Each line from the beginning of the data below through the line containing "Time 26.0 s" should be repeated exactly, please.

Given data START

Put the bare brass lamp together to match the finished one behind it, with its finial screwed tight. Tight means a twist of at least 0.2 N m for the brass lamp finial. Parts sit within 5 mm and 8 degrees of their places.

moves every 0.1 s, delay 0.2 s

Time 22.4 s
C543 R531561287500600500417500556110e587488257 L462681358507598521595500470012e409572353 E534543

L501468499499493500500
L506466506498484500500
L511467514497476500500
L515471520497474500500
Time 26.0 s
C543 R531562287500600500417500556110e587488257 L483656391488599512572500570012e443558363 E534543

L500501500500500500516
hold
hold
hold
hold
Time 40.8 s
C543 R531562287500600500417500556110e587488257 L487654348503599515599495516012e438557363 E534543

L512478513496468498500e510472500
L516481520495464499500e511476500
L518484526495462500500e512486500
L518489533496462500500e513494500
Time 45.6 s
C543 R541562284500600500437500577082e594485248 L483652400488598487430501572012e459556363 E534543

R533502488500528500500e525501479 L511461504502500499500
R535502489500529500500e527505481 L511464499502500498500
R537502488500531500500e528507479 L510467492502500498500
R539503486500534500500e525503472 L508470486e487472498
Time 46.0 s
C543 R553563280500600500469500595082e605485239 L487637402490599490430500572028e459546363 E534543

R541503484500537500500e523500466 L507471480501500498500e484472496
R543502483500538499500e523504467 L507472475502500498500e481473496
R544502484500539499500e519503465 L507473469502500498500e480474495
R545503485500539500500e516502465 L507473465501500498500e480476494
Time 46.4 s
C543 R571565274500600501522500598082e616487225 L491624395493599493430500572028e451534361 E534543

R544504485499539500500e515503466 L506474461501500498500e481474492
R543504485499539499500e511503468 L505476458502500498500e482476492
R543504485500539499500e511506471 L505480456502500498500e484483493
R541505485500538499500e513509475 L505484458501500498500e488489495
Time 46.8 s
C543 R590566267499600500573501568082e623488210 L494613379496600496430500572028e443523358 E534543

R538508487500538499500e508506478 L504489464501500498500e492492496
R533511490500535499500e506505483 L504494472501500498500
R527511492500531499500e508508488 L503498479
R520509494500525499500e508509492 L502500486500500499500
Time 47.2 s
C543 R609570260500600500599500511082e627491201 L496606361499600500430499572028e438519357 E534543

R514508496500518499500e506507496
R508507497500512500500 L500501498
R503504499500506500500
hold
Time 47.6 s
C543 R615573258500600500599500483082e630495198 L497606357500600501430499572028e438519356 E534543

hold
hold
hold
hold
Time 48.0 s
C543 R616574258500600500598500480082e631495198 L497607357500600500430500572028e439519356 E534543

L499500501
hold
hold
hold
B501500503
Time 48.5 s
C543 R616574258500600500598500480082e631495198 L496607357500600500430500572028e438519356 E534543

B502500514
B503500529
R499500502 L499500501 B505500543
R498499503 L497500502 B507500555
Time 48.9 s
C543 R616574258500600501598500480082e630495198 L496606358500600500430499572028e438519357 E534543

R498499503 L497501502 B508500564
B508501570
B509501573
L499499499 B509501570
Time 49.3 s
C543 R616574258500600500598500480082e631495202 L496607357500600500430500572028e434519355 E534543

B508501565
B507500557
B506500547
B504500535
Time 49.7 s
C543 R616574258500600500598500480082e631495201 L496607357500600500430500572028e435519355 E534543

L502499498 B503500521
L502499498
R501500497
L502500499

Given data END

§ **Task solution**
Put the bare brass lamp together to match the finished one behind it, with its finial screwed tight. Tight means a twist of at least 0.2 N m for the brass lamp finial. Parts sit within 5 mm and 8 degrees of their places.

moves every 0.1 s, delay 0.2 s

Time 22.4 s
C543 R531561287500600500417500556110e587488257 L462681358507598521595500470012e409572353 E534543

L501468499499493500500
L506466506498484500500
L511467514497476500500
L515471520497474500500
Time 26.0 s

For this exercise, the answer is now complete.